Investors apparently approved of Philadelphia-based Atlas Resource Partners LP’s deal to acquire 277 Bcfe of proved reserves, including undeveloped drilling locations, in the Barnett Shale from Carrizo Oil & Gas. Atlas shares closed up 32% Friday following the deal’s announcement.
“This transaction is the first step in the execution of our growth strategy for [Atlas],” said CEO Edward E. Cohen. “These Barnett Shale assets are ideal: long-lived, producing assets which generate increased cash flow and distributions per unit.”
Atlas is to pay about $190 million, or 69 cents/Mcfe, it said. The deal is expected to close in late April with an effective date of Jan. 1, 2012. The transaction is expected to be immediately accretive to Atlas adjusted earnings and distributable cash flow. Atlas raised its distribution guidance for the second half of 2012 from 80 cents/unit to a range of 85-90 cents/unit.
Wells Fargo Securities analyst David Tameron said in a note Friday that the deal “marks a low point in natural gas Barnett M&A, at least for public companies.” Tameron valued the deal at about $5,300/Mcfe/d, 61 cents/Mcfe of proved reserves.
“For comparison purposes, last April [Carrizo] sold 8 MMcfe/d of non-operated production and 122 Bcfe of reserves to KKR for $104 million, which equated to $12,530/Mcfe/d and 85 cents/Mcfe proved [see Shale Daily, April 29, 2011]. Natgas prices averaged $4.15/Mcfe for the 30 days prior to that transaction compared to $2.29/Mcfe for the 30 days prior to this transaction,” he said.
“Doesn’t bode well for natural gas names, but particularly [Quicksilver Resources], in our view, given Barnett exposure.”
The acquisition includes 198 gross producing wells on more than 12,000 net acres. Reserves are 99% natural gas with 52% proved developed. Current net production is about 36 MMcfe/d, and the reserves-to-production ratio is 20 years, Atlas said.
Estimated total proved reserves as determined by Carrizo’s third-party engineer at year-end 2011 were 312 Bcfe (177 Bcfe of proved developed and 135 Bcfe of proved undeveloped reserves), of which 53 Bcfe are non-operated.
Atlas shares blew past their previous 52-week high of $23.90, hitting an intraday high of $30.20 before falling back to close at $28.31 for a gain on the day of 31.6%. Volume was more than 13 times the norm. Carrizo closed up 1.1% at $30.01/share. Investors were favoring energy stocks on Friday following a White House announcement that the Obama administration did not plan to tap the Strategic Petroleum Reserve in order to lower gasoline prices.
Houston-based Carrizo said it intends to use the net proceeds from the sale to repay borrowings under its revolving credit facility and use the excess proceeds to partially fund its 2012 capital expenditures plan, largely in the Eagle Ford Shale of South Texas.
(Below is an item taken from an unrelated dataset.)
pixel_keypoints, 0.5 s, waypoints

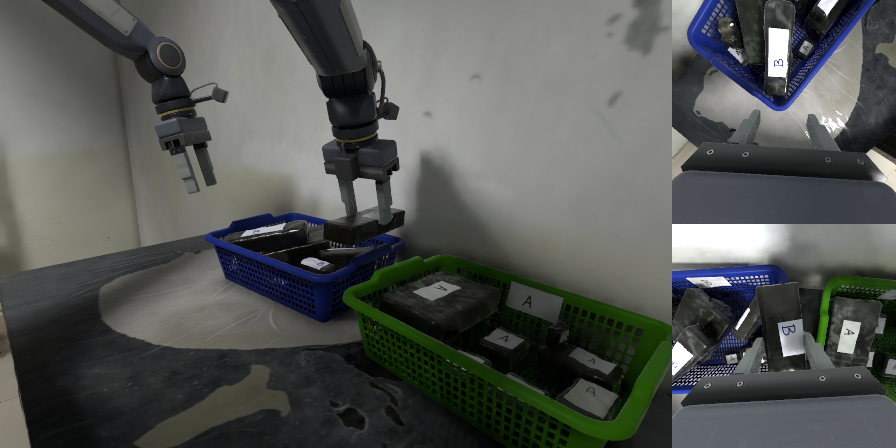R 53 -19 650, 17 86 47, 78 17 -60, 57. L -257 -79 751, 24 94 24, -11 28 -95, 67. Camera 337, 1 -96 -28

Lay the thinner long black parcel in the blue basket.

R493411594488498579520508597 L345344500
Carrizo estimates that when its borrowing base is redetermined (scheduled for April) it will be about $300 million after adjustments.
“Our corporate strategy has been to focus our capital expenditures on the highest-return plays such as our liquids-rich Eagle Ford and Niobrara properties,” said Carrizo CEO Chip Johnson. “We have significantly slowed the pace of development of our dry gas properties in the Barnett Shale due to low natural gas prices. However, we had several strong indications of interest in this quality gas asset and are pleased to be able to announce this sale to Atlas.
“The resulting increase in liquidity generated by the sale of these properties will increase our flexibility to fund our announced 2012 capital investment plan that is focused on investment in liquids-rich resource plays while maintaining appropriate debt levels on our revolver.”
Tameron said in a research note on Carrizo that the transaction price is “dilutive on [a] snapshot basis but likely longer term accretive given reinvestment opportunities.”
Tameron said the properties Carrizo sold likely would not have been drilled by the company “given the uncompelling economics.” He added that the deal takes pressure off of the company to do a joint venture to exploit its Niobrara acreage.
To pay for the acquisition Atlas placed $120 million of equity with institutional investors representing six million common units at $20 each. It also borrowed $70 million from its credit facility. Atlas said it expects its lending group will expand its revolving credit line to a borrowing base of about $250 million.
Atlas said it intends to hedge 100% of its available acquired production for the following 12 months, using a combination of swaps and puts. ARP intends to hedge 80-100% of its available production for the subsequent four years.